Por: JESSICA WOOLRICH
La urgencia de establecer acuerdos para devolver la paz en Medio Oriente, impulsó la “Cumbre por la Paz”, celebrada el sábado 21 en El Cairo Egipto, en donde las autoridades de distintos países tanto europeos como árabes se reunieron para buscar una solución a uno de los conflictos bélicos más devastadores de los últimos tiempos, y sin duda por el momento en el que aún no se puede lograr una mediación para que tanto Israel como Palestina terminen con los enfrentamientos, la prioridad es proteger a los civiles y permitir la entrada de ayuda humanitaria a la región, por lo que las pláticas se concentraron en ambos puntos .
Y claro está, los líderes también condenaron a Hamas e hicieron hincapié en que dicha organización terrorista no debe de ser vista como si fuera la voz de Palestina, porque, no es sino un grupo extremista que ha dañado la imagen de Palestina ante el mundo, provocando que muchos piensen que los palestinos están a favor de las acciones violentas, los secuestros y todo lo que ocurrió el pasado 8 de octubre cuando comenzó esta última escalada de violencia, lo cual no es cierto.
Si bien, Palestina sí está en contra de Israel, y si ha levantado la voz para exigir justicia, también ha levantado la voz condenando la violencia y exigiendo se terminen los enfrentamientos que no favorecen a nadie.
Esto es importante comprender, porque si bien muchas personas hoy desligan al gobierno palestino de lo sucedido, muchos siguen viendo a aquella nación árabe como un grupo terrorista, pero no es así.
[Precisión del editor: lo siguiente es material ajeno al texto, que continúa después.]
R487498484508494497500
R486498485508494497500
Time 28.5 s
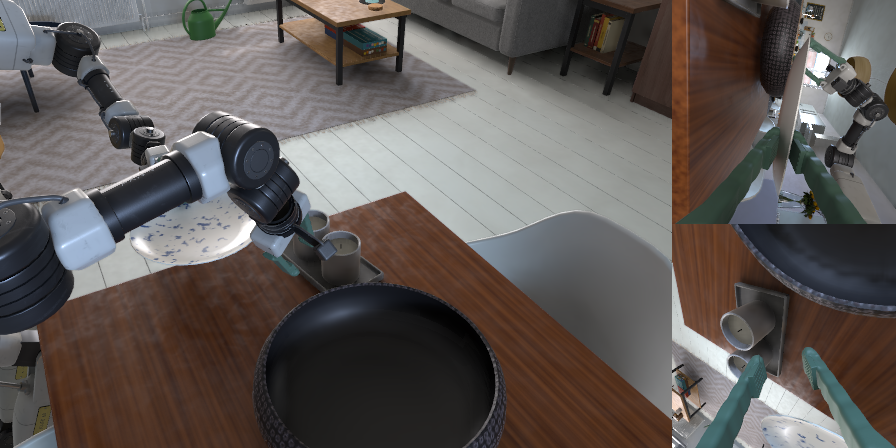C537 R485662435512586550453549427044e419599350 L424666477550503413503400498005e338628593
Ningún país es una totalidad y en todas las naciones podemos encontrar puntos buenos y malos, por lo que generalizar y encasillar impide ver la realidad de las cosas, de las naciones y personas.
Lo cual es indispensable para que podamos empezar a formar puentes que nos unan los unos a los otros y dejar de enfocarnos en lo que nos separa y concentrarnos en lo que nos une, porque de otra manera siempre existirán las brechas y los juicios que nos contrapongan con quienes piensan distinto a nosotros.
Y es momento en que aprendamos a vivir en paz y comprendamos que la violencia nunca será la respuesta.
Pero mientras el mundo comprende esto, es importante que los diálogos como el ocurrido en El Cairo sigan sucediendo porque y hubiera sido una oportunidad excelente para escuchar la voz de Israel, que desafortunadamente decidió no participar en el encuentro, lo cual fue criticado por algunos líderes que consideran era la oportunidad perfecta para abrir la puerta a una tregua.